Occasional test failure - TADA_FindPotentialDuplicatesMultipleOrgs does not grow dataset

USEPA / EPATADA

This R package can be used to compile and evaluate Water Quality Portal (WQP) data for samples collected from surface water monitoring sites on streams and lakes. It can be used to create applications that support water quality programs and help states, tribes, and other stakeholders efficiently analyze the data.

https://usepa.github.io/EPATADA/

Creative Commons Zero v1.0 Universal

40 stars 18 forks source link

Occasional test failure - TADA_FindPotentialDuplicatesMultipleOrgs does not grow dataset #513

Closed hillarymarler closed 1 month ago

hillarymarler commented 1 month ago

We have noticed occasional failures of this test, although TADA_FindPotentialDuplicatesMultipleOrgs has not been edited recently.
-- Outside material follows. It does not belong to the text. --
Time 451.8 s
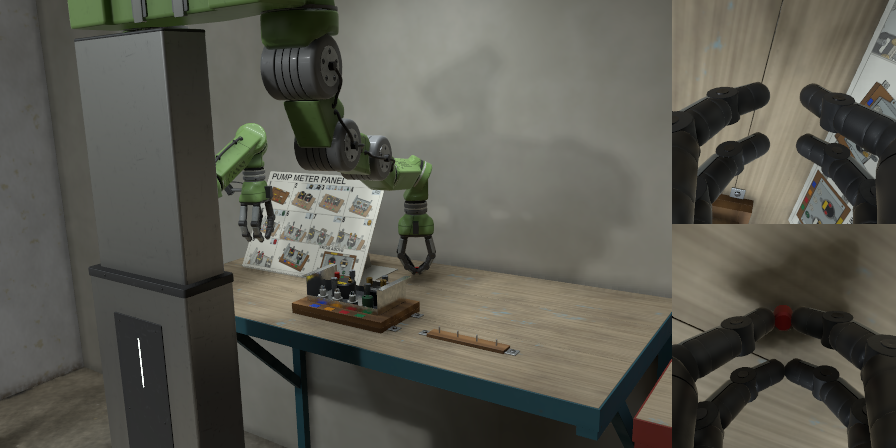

The solution for this issue will require finding example data sets which cause this failure and modifying TADA_FindPotentialDuplicatesMultipleOrgs to address those scenarios.

hillarymarler commented 1 month ago

Example data set that will fail this test:

df <- TADA_DataRetrieval(startDate = "2006-07-17",
endDate =  "2006-07-18",
statecode =  "DE")

hillarymarler commented 1 month ago

Additional data sets that cause test failures for testing:

df2 <- TADA_DataRetrieval(startDate =  "2023-02-14",
endDate = "2023-02-15",
statecode =  "CO")

df3 <- TADA_DataRetrieval(startDate = "2010-11-30",
endDate =  "2010-12-01",
statecode = "AL" )

hillarymarler commented 1 month ago

@wokenny13 - I think the extra rows are being added in situations where records from the same organization are being identified as duplicates in TADA_FindPotentialDuplicatesMultipleOrgs. And is a result of updates made to TADA_FindNearbySites.
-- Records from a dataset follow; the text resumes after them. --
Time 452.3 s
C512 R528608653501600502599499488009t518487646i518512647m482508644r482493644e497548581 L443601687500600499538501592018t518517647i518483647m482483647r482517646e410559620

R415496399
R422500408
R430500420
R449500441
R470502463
wokenny13 commented 1 month ago

I am also trying to take a look into this.

I ran TADA_FindPotentialDuplicatesMultipleOrgs and TADA_FindPotentialDuplicatesSingleOrg with the 1st df example.
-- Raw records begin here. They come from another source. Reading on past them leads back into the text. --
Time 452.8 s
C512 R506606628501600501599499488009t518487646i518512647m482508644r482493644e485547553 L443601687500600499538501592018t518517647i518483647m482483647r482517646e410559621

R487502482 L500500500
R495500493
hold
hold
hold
The number of rows increased only for TADA_FindPotentialDuplicatesMultipleOrgs in which 25 were potentially identify which coincides with the number of rows that were increased.

TADA_FindPotentialDuplicatesSingleOrg identfiies potential duplicates of 44 results, but did not add additional rows in the 1st df example

hillarymarler commented 1 month ago

I think the issue may be here:

# get rid of results with no site group added - not duplicated spatially
  dupsites <- subset(dupsites, !dupsites$TADA.MonitoringLocationIdentifier %in% c("No nearby sites")) %>%
    tidyr::separate_rows(TADA.MonitoringLocationIdentifier, sep = ",")

As a result of changes to TADA_FindNearbySites

wokenny13 commented 1 month ago

Values of logical values of NA were found in .data for TADA.MonitoringLocationIdentifier whereas values in dupsdat for TADA.MonitoringLocationIdentifier were character "NA".

typeof(dupsdat$TADA.MonitoringLocationIdentifier) [1] "character" df_nearby_sites_test <- TADA_FindNearbySites(df_ex) [1] "No nearby sites detected using input buffer distance." typeof(df_nearby_sites_test$TADA.MonitoringLocationIdentifier) [1] "logical"

Inserting this in line 1278 under # connect back to original dataset may be a solution

dplyr::mutate( TADA.MonitoringLocationIdentifier = ifelse(TADA.MonitoringLocationIdentifier %in% NA, "NA", TADA.MonitoringLocationIdentifier)) %>%

Unless there is a preferred variable type that would like to be converted to within the TADA_FindNearbySites() function.